Cette revue de la littérature, présentée sous forme narrative, relève sur la base des conclusions des études sélectionnées, que, chez les personnes âgées, l’arrêt des médicaments avec effet anticholinergique et des psychotropes diminue le risque de chute et est favorable pour les capacités cognitives. L’intérêt de la diminution ou de l’arrêt de médicaments en fin de vie a été peu évalué et une conclusion fondée est difficile à émettre.

 

Références

  1. Chevalier P. Préhabilitation et prévention des chutes pour les personnes âgées vulnérables. MinervaF 2003;2(5);77-80.
  2. van der Cammen TJ, Rajkumar C, Onder G et al. Drug cessation in complex older adults: time for action. Age Ageing 2014;43:20-5
  3. Woolcott JC, Richardson KJ, Wiens MO, et al. Meta-analysis of the impact of 9 medication classes on falls in elderly persons. Arch Intern Med 2009;169:1952-60.
  4. Wilson NM, Hilmer SN, March LM, et al. Associations between drug burden index and falls in older people in residential aged care. J Am Geriatr Soc 2011;59:875-80.
  5. Hilmer SN, Mager DE, Simonsick EM, et al. A drug burden index to define the functional burden of medications in older people.

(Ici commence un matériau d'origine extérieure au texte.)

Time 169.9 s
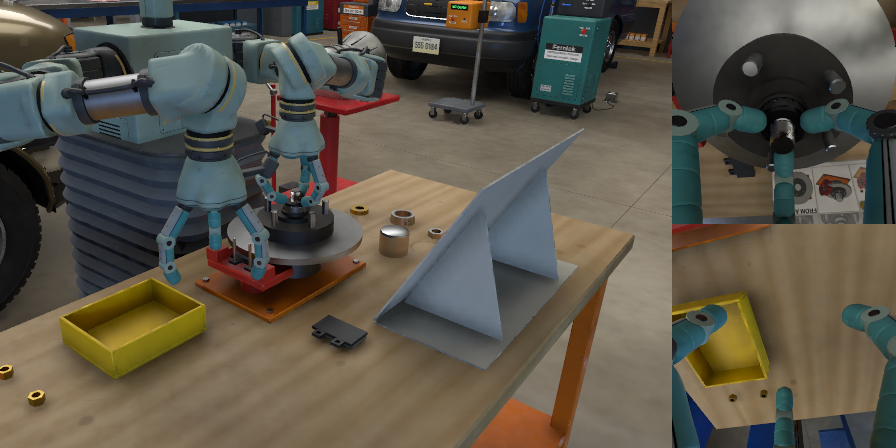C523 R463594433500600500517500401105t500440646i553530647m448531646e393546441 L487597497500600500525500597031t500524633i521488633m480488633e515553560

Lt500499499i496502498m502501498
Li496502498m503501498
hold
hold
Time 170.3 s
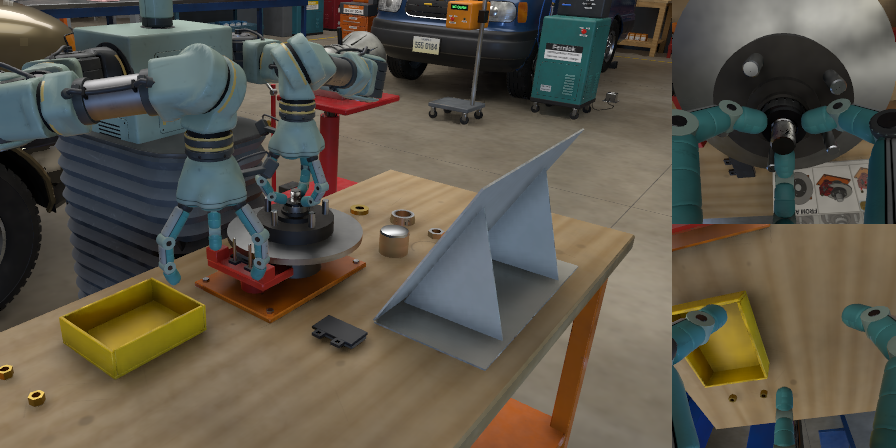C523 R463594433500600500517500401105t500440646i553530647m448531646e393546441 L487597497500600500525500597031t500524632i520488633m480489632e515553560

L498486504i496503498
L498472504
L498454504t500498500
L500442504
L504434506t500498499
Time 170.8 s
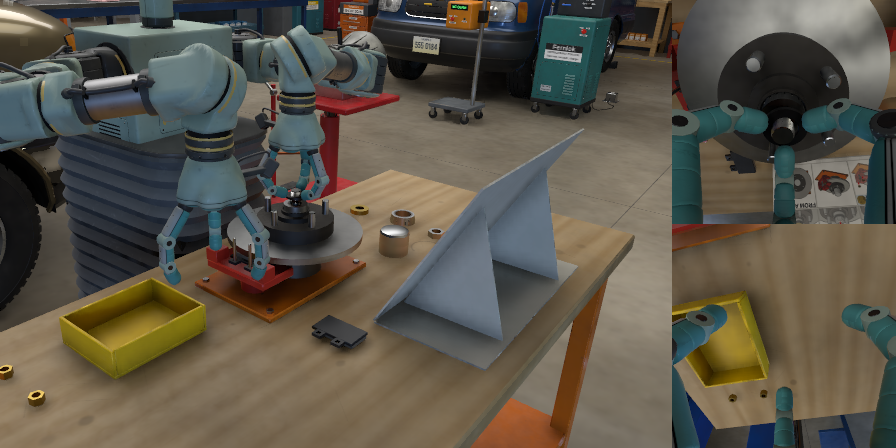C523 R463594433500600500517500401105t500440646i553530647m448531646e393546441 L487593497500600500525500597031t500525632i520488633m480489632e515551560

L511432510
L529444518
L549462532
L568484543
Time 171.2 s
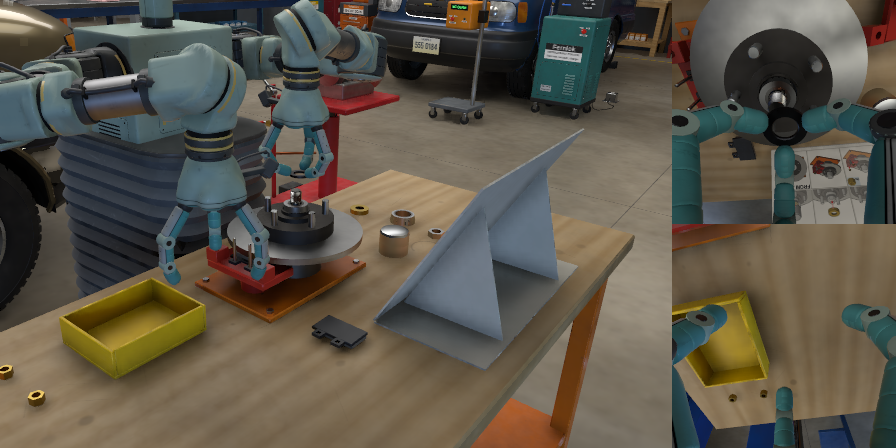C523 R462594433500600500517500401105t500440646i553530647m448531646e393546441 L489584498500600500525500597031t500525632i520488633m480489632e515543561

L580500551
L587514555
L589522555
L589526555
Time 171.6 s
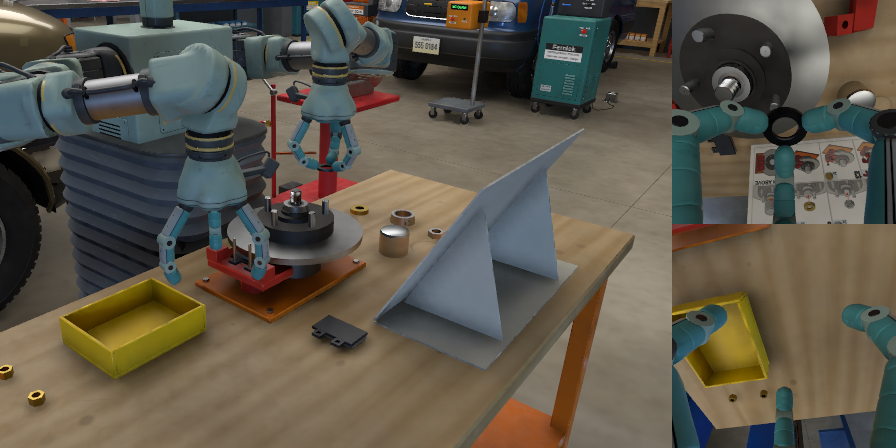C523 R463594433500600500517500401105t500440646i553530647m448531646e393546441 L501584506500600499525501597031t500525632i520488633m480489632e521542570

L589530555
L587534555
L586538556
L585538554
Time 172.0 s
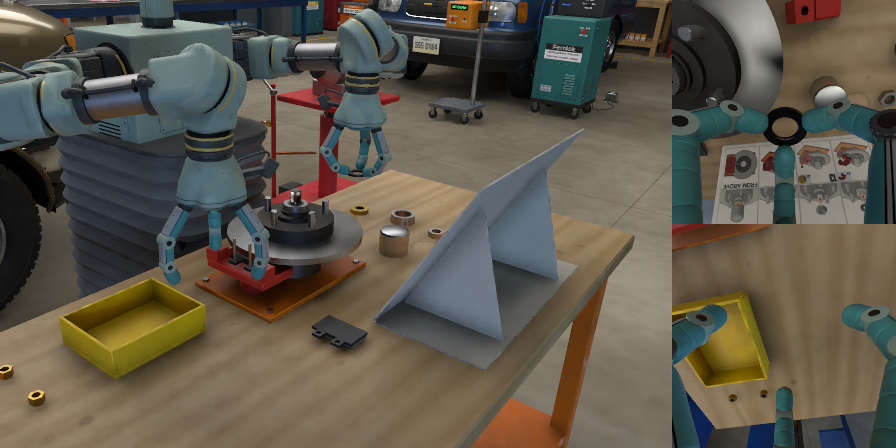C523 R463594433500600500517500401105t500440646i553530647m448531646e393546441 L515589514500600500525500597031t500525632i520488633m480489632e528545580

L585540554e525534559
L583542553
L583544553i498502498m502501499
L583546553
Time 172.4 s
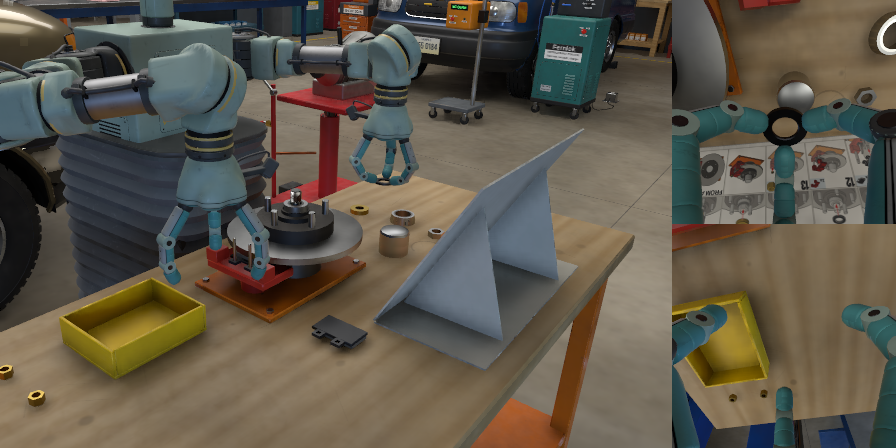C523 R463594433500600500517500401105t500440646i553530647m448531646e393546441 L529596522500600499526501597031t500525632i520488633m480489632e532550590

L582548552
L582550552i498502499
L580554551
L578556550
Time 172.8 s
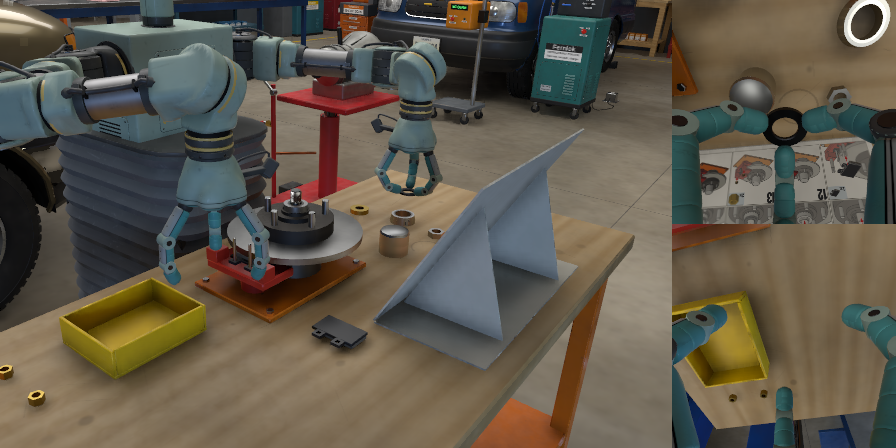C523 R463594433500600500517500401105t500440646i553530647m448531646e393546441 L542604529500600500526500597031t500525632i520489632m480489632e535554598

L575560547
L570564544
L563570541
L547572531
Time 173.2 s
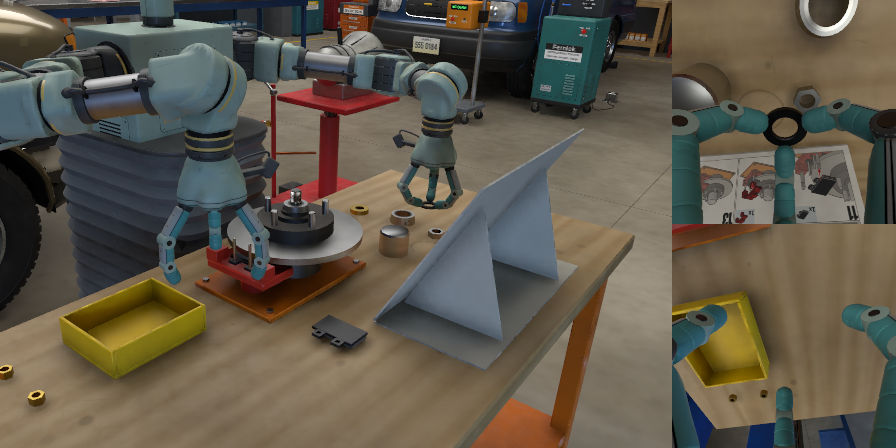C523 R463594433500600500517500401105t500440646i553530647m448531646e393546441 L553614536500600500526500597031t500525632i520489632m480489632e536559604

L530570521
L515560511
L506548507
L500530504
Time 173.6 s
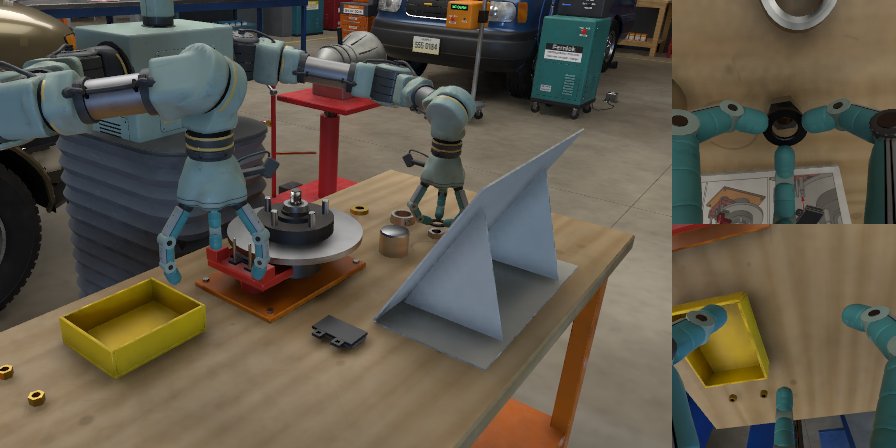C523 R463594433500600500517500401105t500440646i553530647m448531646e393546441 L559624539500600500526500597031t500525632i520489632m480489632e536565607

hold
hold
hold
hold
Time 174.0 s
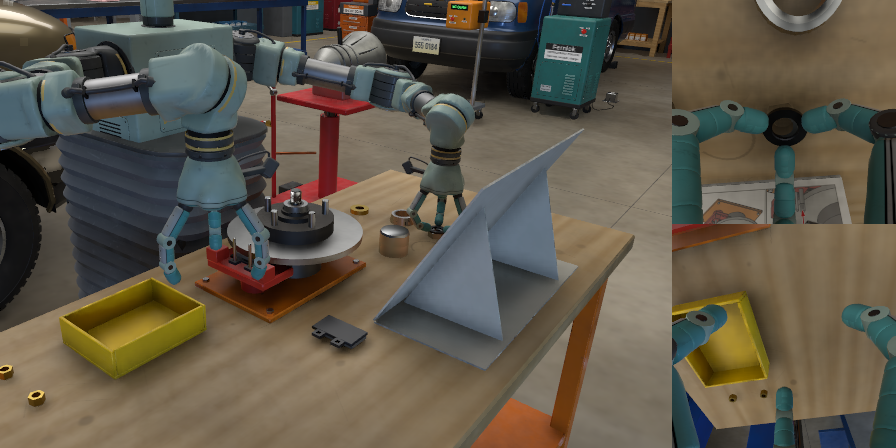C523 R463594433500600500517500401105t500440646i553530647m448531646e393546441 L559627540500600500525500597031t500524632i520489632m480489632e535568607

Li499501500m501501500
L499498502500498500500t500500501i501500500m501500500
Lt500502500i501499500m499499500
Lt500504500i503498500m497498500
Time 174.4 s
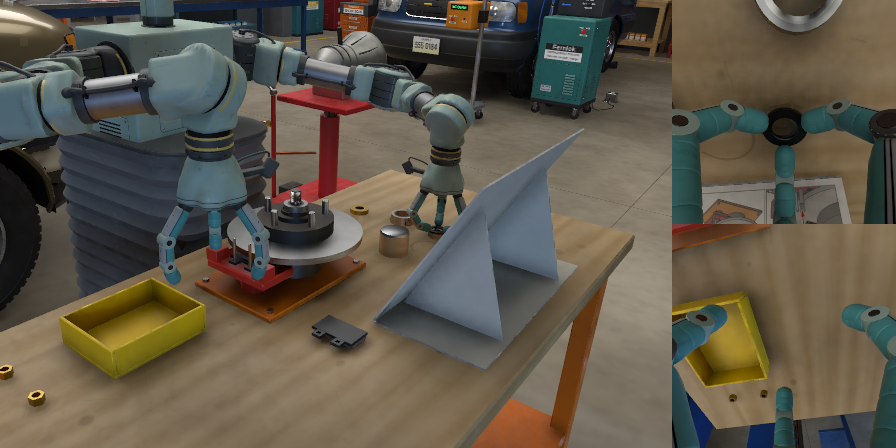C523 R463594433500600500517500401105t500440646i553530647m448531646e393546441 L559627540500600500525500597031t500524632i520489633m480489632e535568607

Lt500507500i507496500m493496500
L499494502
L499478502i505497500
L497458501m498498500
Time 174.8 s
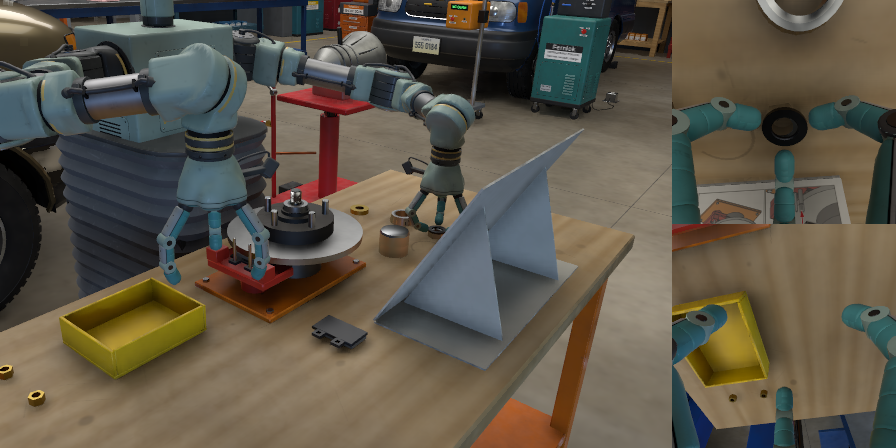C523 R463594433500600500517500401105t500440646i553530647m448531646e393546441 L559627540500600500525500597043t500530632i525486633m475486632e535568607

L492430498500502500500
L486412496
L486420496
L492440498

Arch Intern Med 2007;167:781-7.
  6. Gillespie LD, Robertson MC, Gillespie WJ, et al. Interventions for preventing falls in older people in the community. Cochrane Database Syst Rev 2012; Issue 9.
  7. Flacker JM, Cummings V, Mach JR Jr, et al. The association of serum anticholinergic activity with delirium in elderly medical patients. Am J GeriatrPsychiatry1998;6:31-41.
  8. Rudolph JL, Skalow MJ, Angelini MC, et al. The anticholinergic risk scale and anticholinergic effects in older persons. Arch Intern Med 2008;168:508-13.
  9. Tannenbaum C, Paquette A, Hilmer S, et al. A systematic review of amnesic and non-amnesic mild cognitive impairment induced by anticholinergic, anthistamine, GABAergic and opioid drugs. Drugs Ageing 2012;29:639-58.
  10. Iyer S, Naganathan V, Mc Lachlan AJ, Le Couteur DG. Medication withdrawal trials in people aged 65 years and older: a systematic review. Drugs Aging 2008;25:1021-31.
  11. Garfinkel D, Mangin D. Feasibility study of a systematic approach for discontinuation of multiple medications in older adults: addressing polypharmacy. Arch Intern Med 2010;170:1648-54.
  12. O’Mahony D, O’Connor MN. Pharmacotherapy at the end-of-life. Age Ageing 2011;40:419-22.
  13. Hilmer SN, Gnjidic D, Le Couteur DG. Thinking through the medication list – appropriate prescibing and deprescribing in robust and frail older patients. Aust Fam Physician 2012;41:924-8.